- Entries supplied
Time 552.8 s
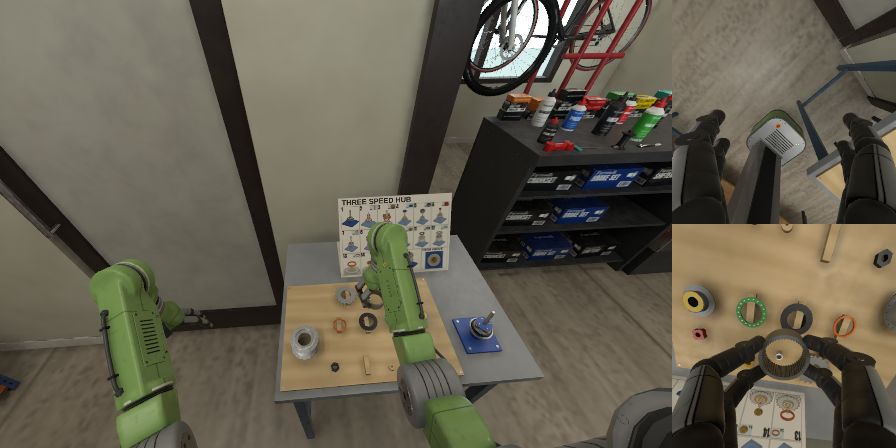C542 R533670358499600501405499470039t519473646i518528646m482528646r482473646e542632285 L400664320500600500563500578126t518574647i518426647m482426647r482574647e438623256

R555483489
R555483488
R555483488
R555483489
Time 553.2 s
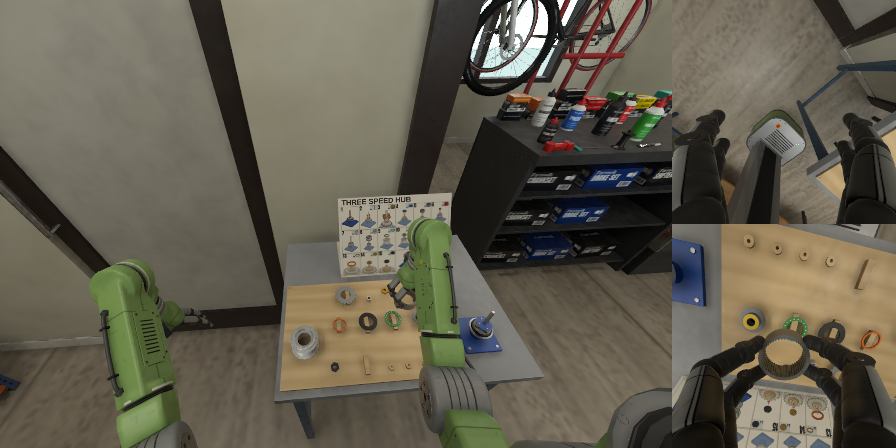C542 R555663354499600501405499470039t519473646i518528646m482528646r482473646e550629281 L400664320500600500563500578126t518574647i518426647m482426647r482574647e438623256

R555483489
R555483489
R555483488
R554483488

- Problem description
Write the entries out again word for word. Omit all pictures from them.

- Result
Time 552.8 s
C542 R533670358499600501405499470039t519473646i518528646m482528646r482473646e542632285 L400664320500600500563500578126t518574647i518426647m482426647r482574647e438623256

R555483489
R555483488
R555483488
R555483489
Time 553.2 s
C542 R555663354499600501405499470039t519473646i518528646m482528646r482473646e550629281 L400664320500600500563500578126t518574647i518426647m482426647r482574647e438623256

R555483489
R555483489
R555483488
R554483488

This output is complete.